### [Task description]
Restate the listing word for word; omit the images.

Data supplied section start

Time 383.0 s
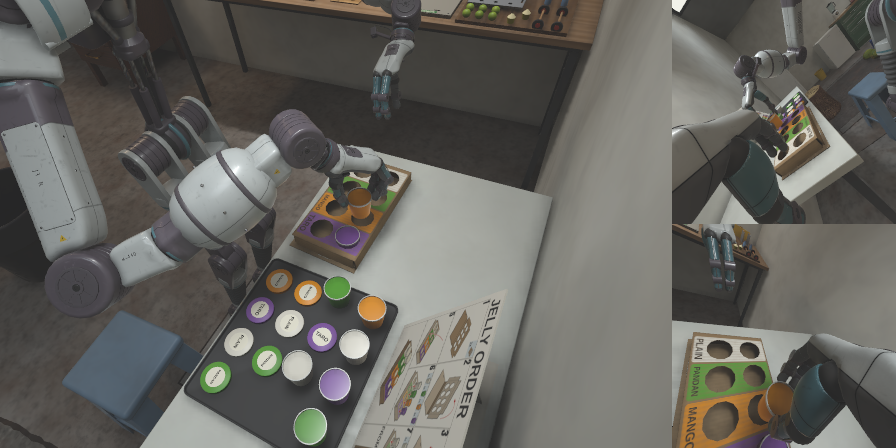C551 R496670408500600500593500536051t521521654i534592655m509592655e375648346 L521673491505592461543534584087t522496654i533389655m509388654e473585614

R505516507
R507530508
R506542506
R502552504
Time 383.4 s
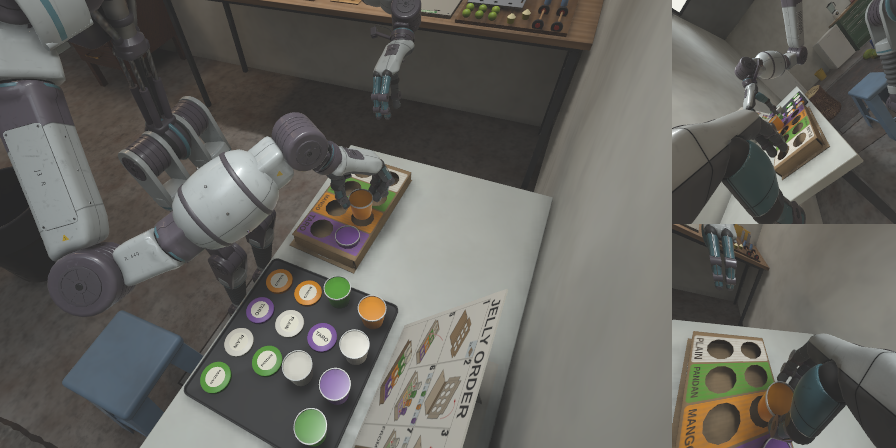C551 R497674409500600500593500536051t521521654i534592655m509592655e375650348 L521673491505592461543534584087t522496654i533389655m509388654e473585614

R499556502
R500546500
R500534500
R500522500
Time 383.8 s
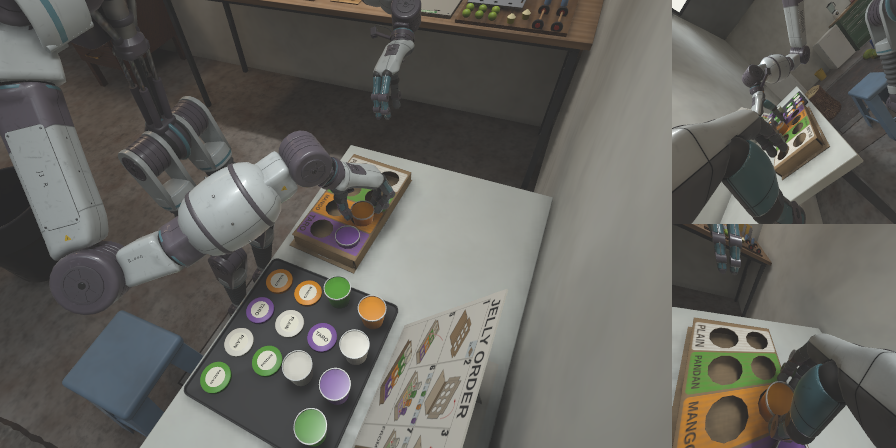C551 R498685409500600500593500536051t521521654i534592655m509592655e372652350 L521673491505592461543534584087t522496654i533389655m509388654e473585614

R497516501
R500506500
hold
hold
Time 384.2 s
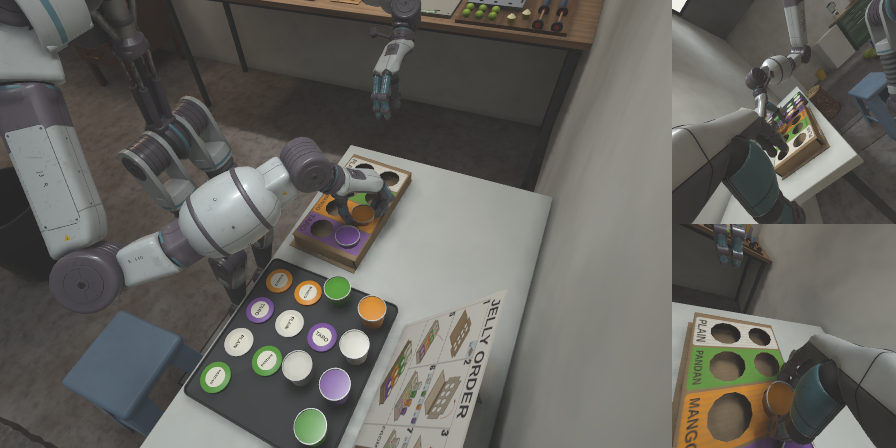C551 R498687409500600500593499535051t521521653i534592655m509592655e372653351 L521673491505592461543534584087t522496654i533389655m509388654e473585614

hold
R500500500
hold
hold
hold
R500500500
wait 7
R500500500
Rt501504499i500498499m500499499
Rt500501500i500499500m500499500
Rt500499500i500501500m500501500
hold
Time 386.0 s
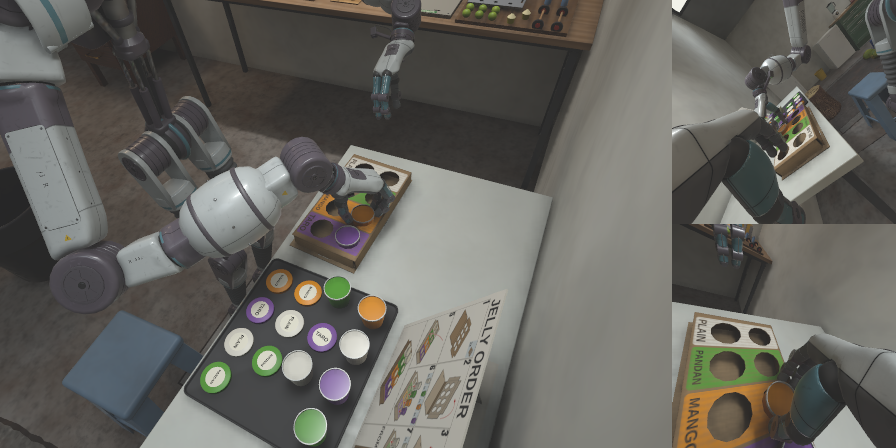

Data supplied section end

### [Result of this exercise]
Time 383.0 s
C551 R496670408500600500593500536051t521521654i534592655m509592655e375648346 L521673491505592461543534584087t522496654i533389655m509388654e473585614

R505516507
R507530508
R506542506
R502552504
Time 383.4 s
C551 R497674409500600500593500536051t521521654i534592655m509592655e375650348 L521673491505592461543534584087t522496654i533389655m509388654e473585614

R499556502
R500546500
R500534500
R500522500
Time 383.8 s
C551 R498685409500600500593500536051t521521654i534592655m509592655e372652350 L521673491505592461543534584087t522496654i533389655m509388654e473585614

R497516501
R500506500
hold
hold
Time 384.2 s
C551 R498687409500600500593499535051t521521653i534592655m509592655e372653351 L521673491505592461543534584087t522496654i533389655m509388654e473585614

hold
R500500500
hold
hold
hold
R500500500
wait 7
R500500500
Rt501504499i500498499m500499499
Rt500501500i500499500m500499500
Rt500499500i500501500m500501500
hold
Time 386.0 s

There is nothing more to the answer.